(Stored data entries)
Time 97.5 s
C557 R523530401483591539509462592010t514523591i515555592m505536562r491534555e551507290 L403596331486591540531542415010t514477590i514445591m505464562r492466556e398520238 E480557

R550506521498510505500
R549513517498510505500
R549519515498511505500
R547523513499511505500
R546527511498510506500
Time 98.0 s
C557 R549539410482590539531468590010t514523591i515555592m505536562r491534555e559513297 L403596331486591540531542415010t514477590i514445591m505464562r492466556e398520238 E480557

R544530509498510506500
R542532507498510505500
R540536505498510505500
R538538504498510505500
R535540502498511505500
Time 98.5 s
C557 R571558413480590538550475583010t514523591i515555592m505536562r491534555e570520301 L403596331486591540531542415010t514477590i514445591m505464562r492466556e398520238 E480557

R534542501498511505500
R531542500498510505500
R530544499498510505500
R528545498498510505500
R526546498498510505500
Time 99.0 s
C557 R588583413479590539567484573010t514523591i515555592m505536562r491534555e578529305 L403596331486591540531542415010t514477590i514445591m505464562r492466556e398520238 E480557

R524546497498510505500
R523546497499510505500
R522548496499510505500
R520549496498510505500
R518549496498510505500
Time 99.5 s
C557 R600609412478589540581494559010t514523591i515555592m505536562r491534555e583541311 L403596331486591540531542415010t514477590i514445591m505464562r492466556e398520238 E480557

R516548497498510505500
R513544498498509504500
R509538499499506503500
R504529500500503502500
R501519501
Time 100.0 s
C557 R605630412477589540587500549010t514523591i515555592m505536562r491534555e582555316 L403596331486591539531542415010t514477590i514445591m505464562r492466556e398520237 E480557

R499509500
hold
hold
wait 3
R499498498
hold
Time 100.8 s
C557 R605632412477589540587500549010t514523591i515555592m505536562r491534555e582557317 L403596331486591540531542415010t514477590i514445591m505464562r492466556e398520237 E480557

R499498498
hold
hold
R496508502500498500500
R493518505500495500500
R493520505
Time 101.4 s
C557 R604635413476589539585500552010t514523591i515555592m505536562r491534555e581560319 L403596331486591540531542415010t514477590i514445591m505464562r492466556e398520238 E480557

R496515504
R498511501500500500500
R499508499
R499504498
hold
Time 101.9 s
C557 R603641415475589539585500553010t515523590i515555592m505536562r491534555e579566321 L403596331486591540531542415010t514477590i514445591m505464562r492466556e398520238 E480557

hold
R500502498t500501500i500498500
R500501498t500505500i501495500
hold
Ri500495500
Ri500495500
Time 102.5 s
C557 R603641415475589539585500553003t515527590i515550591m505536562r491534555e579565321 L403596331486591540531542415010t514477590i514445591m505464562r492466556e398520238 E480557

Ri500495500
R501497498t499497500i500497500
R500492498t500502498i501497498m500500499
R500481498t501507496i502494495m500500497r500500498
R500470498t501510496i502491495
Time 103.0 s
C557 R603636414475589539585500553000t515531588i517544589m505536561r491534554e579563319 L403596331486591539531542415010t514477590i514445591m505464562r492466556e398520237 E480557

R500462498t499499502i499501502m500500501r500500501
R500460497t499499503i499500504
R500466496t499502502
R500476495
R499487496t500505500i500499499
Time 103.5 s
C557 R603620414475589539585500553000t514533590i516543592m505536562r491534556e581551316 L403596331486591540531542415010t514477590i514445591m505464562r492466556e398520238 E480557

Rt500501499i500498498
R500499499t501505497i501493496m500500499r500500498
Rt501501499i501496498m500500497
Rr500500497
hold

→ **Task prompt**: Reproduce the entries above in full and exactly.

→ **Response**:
Time 97.5 s
C557 R523530401483591539509462592010t514523591i515555592m505536562r491534555e551507290 L403596331486591540531542415010t514477590i514445591m505464562r492466556e398520238 E480557

R550506521498510505500
R549513517498510505500
R549519515498511505500
R547523513499511505500
R546527511498510506500
Time 98.0 s
C557 R549539410482590539531468590010t514523591i515555592m505536562r491534555e559513297 L403596331486591540531542415010t514477590i514445591m505464562r492466556e398520238 E480557

R544530509498510506500
R542532507498510505500
R540536505498510505500
R538538504498510505500
R535540502498511505500
Time 98.5 s
C557 R571558413480590538550475583010t514523591i515555592m505536562r491534555e570520301 L403596331486591540531542415010t514477590i514445591m505464562r492466556e398520238 E480557

R534542501498511505500
R531542500498510505500
R530544499498510505500
R528545498498510505500
R526546498498510505500
Time 99.0 s
C557 R588583413479590539567484573010t514523591i515555592m505536562r491534555e578529305 L403596331486591540531542415010t514477590i514445591m505464562r492466556e398520238 E480557

R524546497498510505500
R523546497499510505500
R522548496499510505500
R520549496498510505500
R518549496498510505500
Time 99.5 s
C557 R600609412478589540581494559010t514523591i515555592m505536562r491534555e583541311 L403596331486591540531542415010t514477590i514445591m505464562r492466556e398520238 E480557

R516548497498510505500
R513544498498509504500
R509538499499506503500
R504529500500503502500
R501519501
Time 100.0 s
C557 R605630412477589540587500549010t514523591i515555592m505536562r491534555e582555316 L403596331486591539531542415010t514477590i514445591m505464562r492466556e398520237 E480557

R499509500
hold
hold
wait 3
R499498498
hold
Time 100.8 s
C557 R605632412477589540587500549010t514523591i515555592m505536562r491534555e582557317 L403596331486591540531542415010t514477590i514445591m505464562r492466556e398520237 E480557

R499498498
hold
hold
R496508502500498500500
R493518505500495500500
R493520505
Time 101.4 s
C557 R604635413476589539585500552010t514523591i515555592m505536562r491534555e581560319 L403596331486591540531542415010t514477590i514445591m505464562r492466556e398520238 E480557

R496515504
R498511501500500500500
R499508499
R499504498
hold
Time 101.9 s
C557 R603641415475589539585500553010t515523590i515555592m505536562r491534555e579566321 L403596331486591540531542415010t514477590i514445591m505464562r492466556e398520238 E480557

hold
R500502498t500501500i500498500
R500501498t500505500i501495500
hold
Ri500495500
Ri500495500
Time 102.5 s
C557 R603641415475589539585500553003t515527590i515550591m505536562r491534555e579565321 L403596331486591540531542415010t514477590i514445591m505464562r492466556e398520238 E480557

Ri500495500
R501497498t499497500i500497500
R500492498t500502498i501497498m500500499
R500481498t501507496i502494495m500500497r500500498
R500470498t501510496i502491495
Time 103.0 s
C557 R603636414475589539585500553000t515531588i517544589m505536561r491534554e579563319 L403596331486591539531542415010t514477590i514445591m505464562r492466556e398520237 E480557

R500462498t499499502i499501502m500500501r500500501
R500460497t499499503i499500504
R500466496t499502502
R500476495
R499487496t500505500i500499499
Time 103.5 s
C557 R603620414475589539585500553000t514533590i516543592m505536562r491534556e581551316 L403596331486591540531542415010t514477590i514445591m505464562r492466556e398520238 E480557

Rt500501499i500498498
R500499499t501505497i501493496m500500499r500500498
Rt501501499i501496498m500500497
Rr500500497
hold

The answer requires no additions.